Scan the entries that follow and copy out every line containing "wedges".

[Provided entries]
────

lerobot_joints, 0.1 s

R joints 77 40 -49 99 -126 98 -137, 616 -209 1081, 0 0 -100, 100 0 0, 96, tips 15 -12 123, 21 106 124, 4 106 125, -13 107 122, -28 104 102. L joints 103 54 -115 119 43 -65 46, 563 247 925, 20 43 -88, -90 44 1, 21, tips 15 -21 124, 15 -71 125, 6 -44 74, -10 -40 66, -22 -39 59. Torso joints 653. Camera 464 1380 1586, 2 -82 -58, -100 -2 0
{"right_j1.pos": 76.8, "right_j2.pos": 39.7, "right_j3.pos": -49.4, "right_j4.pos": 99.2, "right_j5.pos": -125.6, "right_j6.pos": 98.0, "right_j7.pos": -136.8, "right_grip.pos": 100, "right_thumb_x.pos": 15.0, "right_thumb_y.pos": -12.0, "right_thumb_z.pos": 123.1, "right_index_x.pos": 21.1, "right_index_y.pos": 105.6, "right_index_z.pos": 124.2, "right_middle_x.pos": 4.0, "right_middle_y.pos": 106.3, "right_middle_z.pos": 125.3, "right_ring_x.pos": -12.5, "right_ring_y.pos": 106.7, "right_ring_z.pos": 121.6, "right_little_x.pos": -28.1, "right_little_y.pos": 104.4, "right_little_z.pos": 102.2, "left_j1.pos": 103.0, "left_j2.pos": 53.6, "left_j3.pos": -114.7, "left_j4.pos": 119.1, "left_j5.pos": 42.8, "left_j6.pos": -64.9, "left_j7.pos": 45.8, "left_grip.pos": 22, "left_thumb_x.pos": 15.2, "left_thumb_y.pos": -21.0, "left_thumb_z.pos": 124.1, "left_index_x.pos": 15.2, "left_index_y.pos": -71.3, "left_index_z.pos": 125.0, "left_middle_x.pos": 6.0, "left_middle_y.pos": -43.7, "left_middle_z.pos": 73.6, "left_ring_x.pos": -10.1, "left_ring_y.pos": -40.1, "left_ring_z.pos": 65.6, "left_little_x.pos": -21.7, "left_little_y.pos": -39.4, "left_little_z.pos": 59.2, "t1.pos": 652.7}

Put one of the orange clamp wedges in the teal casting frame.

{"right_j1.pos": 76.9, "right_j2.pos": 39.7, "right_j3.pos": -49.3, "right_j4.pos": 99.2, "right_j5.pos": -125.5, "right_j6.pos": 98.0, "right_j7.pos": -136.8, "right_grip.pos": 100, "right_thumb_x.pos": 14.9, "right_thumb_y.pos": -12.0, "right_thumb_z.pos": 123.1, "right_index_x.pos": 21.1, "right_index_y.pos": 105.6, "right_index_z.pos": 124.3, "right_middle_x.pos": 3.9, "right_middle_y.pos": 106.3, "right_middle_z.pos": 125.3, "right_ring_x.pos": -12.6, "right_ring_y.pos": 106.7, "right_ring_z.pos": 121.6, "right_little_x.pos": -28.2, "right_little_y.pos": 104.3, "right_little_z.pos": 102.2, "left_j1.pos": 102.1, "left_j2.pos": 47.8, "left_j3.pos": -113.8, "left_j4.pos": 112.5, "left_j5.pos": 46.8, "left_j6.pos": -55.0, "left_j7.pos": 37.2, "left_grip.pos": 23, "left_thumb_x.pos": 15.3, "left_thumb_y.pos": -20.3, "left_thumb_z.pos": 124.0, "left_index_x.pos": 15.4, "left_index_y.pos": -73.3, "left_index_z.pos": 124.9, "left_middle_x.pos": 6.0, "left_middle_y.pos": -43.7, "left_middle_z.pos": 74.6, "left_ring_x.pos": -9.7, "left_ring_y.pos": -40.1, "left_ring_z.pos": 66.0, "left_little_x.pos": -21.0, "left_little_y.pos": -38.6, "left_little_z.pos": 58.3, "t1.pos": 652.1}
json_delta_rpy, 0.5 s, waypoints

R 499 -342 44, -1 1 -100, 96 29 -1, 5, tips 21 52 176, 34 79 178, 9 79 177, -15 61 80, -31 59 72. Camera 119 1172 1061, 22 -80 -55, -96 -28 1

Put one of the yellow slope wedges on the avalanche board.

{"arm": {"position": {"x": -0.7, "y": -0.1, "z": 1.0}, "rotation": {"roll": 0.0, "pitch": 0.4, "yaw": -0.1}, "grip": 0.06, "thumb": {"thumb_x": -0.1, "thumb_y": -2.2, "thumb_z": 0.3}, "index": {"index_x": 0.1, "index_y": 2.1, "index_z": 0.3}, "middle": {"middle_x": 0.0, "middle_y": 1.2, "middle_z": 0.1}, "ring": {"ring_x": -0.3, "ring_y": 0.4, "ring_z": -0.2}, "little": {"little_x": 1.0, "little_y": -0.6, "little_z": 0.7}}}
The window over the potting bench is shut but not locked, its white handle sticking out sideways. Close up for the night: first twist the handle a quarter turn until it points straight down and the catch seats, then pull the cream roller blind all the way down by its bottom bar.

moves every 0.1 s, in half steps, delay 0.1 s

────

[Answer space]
Put one of the orange clamp wedges in the teal casting frame.
Put one of the yellow slope wedges on the avalanche board.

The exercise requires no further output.